Our concerts in Tokyo were all televised, and I think the Mainichi Company had a TV station. We were in Tokyo for three or four days and did multiple concerts. We stayed in a really nice hotel, in an isolated spot. It used to be some rich person’s palace and was converted into a hotel, and we would stay up all night drinking sake. I was 22, old enough! And some of the guys would try to out-drink the bartender. It was an informal kind of thing.
Bob would do the introductions to the concerts in Japanese. And everyone was very polite – too polite to laugh – but there would be a murmur.
The first half of the concert was classical, and then we would change out of our tuxes and into blue seersucker suits. And we would do the second half with folk songs, like “Down in the Valley” and “Poor Wayfaring Stranger,” and folk songs from Hungary and Spain. One that we enjoyed was “Tobacco was a Dirty Weed.” And during the intermission the Octet would come out and do their thing. They were the comic element of the concert, but I don’t know how that went over because their songs were so idiomatic.
Commanday was an outstanding conductor. Just outstanding. He taught us not only how he was going to conduct and how to respond, but he taught us how to sing – where to place your voice and how to shape your head. He was a trainer and a good conductor and the most important thing that we learned from him was to watch him. And the only way to do that was to memorize the music, and so that’s what we did. Our entire repertoire was from memory – there were only two people with books, the accompanist and the conductor.

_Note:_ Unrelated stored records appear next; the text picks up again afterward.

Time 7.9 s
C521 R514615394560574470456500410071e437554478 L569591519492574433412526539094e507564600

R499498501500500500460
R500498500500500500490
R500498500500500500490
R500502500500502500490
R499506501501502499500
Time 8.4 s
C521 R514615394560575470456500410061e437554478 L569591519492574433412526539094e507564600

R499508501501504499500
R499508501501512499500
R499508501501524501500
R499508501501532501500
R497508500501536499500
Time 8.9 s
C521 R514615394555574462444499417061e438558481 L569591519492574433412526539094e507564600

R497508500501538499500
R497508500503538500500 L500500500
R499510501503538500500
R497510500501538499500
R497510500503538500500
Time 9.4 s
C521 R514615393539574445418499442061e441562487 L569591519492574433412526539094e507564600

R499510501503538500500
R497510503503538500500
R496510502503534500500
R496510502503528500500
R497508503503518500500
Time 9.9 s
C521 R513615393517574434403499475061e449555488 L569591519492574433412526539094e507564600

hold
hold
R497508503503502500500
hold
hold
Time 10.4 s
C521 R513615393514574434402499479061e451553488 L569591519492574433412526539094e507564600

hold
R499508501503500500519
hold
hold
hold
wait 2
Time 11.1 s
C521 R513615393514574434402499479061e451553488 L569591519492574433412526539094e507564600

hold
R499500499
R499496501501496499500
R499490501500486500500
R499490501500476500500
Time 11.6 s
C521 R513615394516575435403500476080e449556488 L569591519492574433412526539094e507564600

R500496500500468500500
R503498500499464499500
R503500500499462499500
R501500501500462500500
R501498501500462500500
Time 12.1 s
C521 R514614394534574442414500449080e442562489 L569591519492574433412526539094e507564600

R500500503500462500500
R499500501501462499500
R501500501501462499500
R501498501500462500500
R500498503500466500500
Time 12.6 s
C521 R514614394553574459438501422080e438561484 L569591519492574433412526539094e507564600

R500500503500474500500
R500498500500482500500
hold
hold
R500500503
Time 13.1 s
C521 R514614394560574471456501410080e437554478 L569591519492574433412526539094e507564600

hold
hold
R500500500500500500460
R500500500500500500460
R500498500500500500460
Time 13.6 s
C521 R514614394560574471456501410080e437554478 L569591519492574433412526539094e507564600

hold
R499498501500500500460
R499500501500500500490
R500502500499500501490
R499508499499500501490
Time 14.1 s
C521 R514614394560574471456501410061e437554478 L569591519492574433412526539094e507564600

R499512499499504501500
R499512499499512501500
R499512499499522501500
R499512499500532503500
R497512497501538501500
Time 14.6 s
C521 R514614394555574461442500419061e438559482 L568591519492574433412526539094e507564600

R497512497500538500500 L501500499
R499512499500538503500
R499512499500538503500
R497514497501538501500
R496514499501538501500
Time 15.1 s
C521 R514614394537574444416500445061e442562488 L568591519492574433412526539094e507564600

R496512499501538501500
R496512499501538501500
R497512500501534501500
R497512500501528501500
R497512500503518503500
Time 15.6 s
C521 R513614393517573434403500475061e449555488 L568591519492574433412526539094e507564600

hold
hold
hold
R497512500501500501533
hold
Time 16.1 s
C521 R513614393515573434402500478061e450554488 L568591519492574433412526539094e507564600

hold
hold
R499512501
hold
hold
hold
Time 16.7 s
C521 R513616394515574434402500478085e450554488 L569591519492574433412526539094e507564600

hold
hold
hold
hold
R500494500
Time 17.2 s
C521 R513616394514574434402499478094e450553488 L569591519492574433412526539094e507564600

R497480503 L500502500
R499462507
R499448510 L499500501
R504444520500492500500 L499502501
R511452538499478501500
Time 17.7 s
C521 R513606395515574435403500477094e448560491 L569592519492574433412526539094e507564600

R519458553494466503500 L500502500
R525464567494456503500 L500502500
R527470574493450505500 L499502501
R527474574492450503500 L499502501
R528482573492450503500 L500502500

I don’t know how many concerts we did in that month. At least twenty. Commanday cautioned us against singing outside of the choir rehearsals, because you can tire or ruin your voice. And we always had hot green tea at intermissions to relax our throats.
After Tokyo, we took the train south all the way to Shimonoseki. But first we stayed in a small town below Mount Fuji. When we arrived there were a gazillion people. We got off the train and a chorus from the village formed and they started singing, and that happened everywhere. And so we had to be prepared to respond in kind and we would sing something.
This was our first exposure to an old-style inn, where the maids would come in and prepare the room, and then they would try to help us undress. We were pretty shocked. And the restrooms were shared!
We continued south to Osaka, a very Western city, and to Kyoto, the cultural center of Japan where all of the main temples are. It’s very beautiful. And then Kobe, and then from Kyushu to Honshu through a tunnel, and we sang at an American Airbase there.
On our way back we sang in Hiroshima. The area that we were in was the center of the area where the bomb went off, and it was basically left the way it was, just bare and the trees all stunted. This was our smallest audience, and that’s not surprising. Our other concerts were standing room only.
We went back and toured in the northern region, which was getting cold. All of this took a month, and I don’t know where the time went. We had to hang out for an extra four days in Tokyo because our charter plane had damaged its landing gear. But they gave us a top-of-the-line Boeing plane that flew at 20,000 feet and at 300 miles an hour [three times as fast as the DC4].
The generosity of the Japanese was so unexpected. While we were waiting for those four days Mainichi gave us one last gift: for us all to have kimonos tailored. We all went down to this department store and we picked out the material and they measured us all up and had it done the next day. They were made by hand in one night!
Commanday was a remarkable conductor. And teacher.
Frech went on to describe how Commanday sent his singers into Letterman Army Hospital to sing Christmas carols to wounded American veterans, and I began to understand his vision: working to heal the scars of war through singing.